Paolo Sorrentino nie zawiódł. Autorzy recenzji zwracają uwagę na żywiołowe reakcje kinowej publiczności: film budzi ogromne emocje.
Zapowiadany jako film o Silvio Berlusconim „Loro” okazał się pełną ironii opowieścią o władzy jako takiej: w całej jej moralnej pustce i śmieszności. Berlusconi jest tylko jednym z bohaterów.
– To fikcyjna opowieść, która wykorzystuje wydarzenia, które prawdopodobnie miały miejsce – oraz te wymyślone. Na tym polega trudność podczas pisania scenariusza – inaczej tworzy się opowieść całkowicie fikcyjną, inaczej, gdy wisi nad tobą pewnego rodzaju zagrożenie: o obrazę czy naruszenie dóbr osobistych. Można kogoś zranić. Powiem krótko: to nie był łatwy projekt. – komentuje Paolo Sorrentino, twórca filmu.

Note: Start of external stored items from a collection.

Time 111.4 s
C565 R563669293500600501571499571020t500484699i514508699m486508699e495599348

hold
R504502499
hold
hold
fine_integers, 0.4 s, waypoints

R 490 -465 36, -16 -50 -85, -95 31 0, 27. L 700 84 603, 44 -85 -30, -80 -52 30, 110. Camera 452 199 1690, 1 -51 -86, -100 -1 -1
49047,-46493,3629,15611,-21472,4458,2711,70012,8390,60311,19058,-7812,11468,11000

Berlusconi to fenomen. Społeczny i psychologiczny. Szaleńcze wręcz uwielbienie, jakie od początku żywiła do niego część włoskiego społeczeństwa i równie ogromna, szczera nienawiść, którą darzyła Berlusconiego grupa jego przeciwników. Berlusconi to uosobienie władzy: pozbawionej morale, wręcz śmiesznej w swojej arogancji, a jednocześnie przyciągającej.